ANDERSON: Finally, what advice on privacy and security issues would you give to other HIEs that are just in the formative stages based on your experience so far?
KOCH: It's absolutely central to everything that the health information exchange does to be able to think of the privacy and security domain as they relate to every new function and technical feature that is deployed. To think of it as an afterthought is a real mistake.
One of the strengths of BHIX actually was that in every bit of technical build we wove in not only the privacy and security kind of perspective but also the clinical perspective to make sure that they were all aligned at the same time so that the technical folks don't build in a bubble. That's going to be essential for anyone going forward.

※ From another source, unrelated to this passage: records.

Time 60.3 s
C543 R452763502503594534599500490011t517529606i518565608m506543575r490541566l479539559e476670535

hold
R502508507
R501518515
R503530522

As we think of the National Health Information Network that's really developing across the country, we really need to make sure that the privacy and security issues that get resolved in each region, in each state, harmonize with one another so that we actually can effectuate the kind of exchange that we need to do across the country. Because the worst thing that would happen would be that there would be bubbles and silos of places where you could exchange data but not really take it to the next level, which will really bring the most value.
ANDERSON: Thanks, Irene. We've been talking today with Irene Koch of the Brooklyn Health Information Exchange. This is Howard Anderson. Thanks so much for listening.